>>41298638
6/5

some interesting things to add

https://vcresearch.berkeley.edu/faculty/jack-gallant

https://www.youtube.com/watch?v=JIi01hHlUrA
https://www.youtube.com/watch?v=6FsH7RK1S2E

I mention Dr. Gallant precisely because he is *not* involved in any of this work. his work is in fact an independent discovery, albeit after others, using completely different technology. his approach can essentially "tap into" the signals of the brain up to a limit of the pixel resolution of an FMRI type machine. other approaches, and more expensive ones, are used to fully map the "linguistic terrain" of a person in the scanner, more or less creating a dictionary of all the words the person under observation know, not accessing the history of those conversations directly. that process, in addition to similar extractions of visual, smell, and other memory data creates a "mind map" of the subject.

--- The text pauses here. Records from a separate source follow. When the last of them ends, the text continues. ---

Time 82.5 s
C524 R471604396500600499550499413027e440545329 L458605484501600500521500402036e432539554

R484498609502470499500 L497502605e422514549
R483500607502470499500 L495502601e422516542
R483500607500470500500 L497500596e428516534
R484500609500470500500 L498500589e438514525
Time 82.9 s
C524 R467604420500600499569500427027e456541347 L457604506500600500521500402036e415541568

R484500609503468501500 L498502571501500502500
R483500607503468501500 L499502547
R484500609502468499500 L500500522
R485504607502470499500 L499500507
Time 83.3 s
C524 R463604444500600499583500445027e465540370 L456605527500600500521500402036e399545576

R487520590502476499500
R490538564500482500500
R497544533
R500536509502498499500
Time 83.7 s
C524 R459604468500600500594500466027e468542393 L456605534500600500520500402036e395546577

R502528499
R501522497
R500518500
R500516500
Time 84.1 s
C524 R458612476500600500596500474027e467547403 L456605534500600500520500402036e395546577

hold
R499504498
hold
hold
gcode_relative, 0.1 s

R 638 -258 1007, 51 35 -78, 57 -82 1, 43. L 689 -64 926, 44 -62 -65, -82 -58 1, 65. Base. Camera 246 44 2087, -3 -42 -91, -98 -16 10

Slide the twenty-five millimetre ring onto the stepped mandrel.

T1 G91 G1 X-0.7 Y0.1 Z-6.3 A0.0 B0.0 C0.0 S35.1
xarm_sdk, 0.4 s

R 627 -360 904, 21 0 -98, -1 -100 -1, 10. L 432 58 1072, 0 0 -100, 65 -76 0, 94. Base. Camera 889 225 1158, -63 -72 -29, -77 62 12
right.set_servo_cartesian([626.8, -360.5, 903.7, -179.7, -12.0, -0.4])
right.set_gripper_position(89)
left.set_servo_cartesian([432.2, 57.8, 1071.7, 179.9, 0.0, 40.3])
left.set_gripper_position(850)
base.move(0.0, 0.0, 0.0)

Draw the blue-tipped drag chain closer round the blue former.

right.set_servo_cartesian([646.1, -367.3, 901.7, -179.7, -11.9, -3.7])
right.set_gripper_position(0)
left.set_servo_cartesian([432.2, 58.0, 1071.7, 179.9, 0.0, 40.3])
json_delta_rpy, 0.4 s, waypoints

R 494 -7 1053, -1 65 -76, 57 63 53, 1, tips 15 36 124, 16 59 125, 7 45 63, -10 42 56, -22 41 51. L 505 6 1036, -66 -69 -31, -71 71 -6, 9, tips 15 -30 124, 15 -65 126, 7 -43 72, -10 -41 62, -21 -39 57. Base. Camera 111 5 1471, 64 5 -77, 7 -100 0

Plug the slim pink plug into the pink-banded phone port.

in a processional context, this is called the "imagination library", meaning it represents the limit of the capability for imagination of the individual. for example, a person from the 1960s may have within their imagination library the concept of a computer so powerful it can run the world, although not one having yet been built, is within their imagination library. in our time, that same concept is expressed using different "props" and "set pieces" of our imagination library. these are the fundamental elements used by neurolinguistic programmers to make custom programs to control the minds of special forces operators, politicians with access to WMDs, certain business persons, etc... in a generally protective manner, meaning in the presence of a medical professional, and only for a narrow and pre-agreed to scope. i.e. don't install bloatware and spyware in their brains, only the programs agreed to.

this is all new versions of old techniques going back to the bronze age. see chemolinguistics.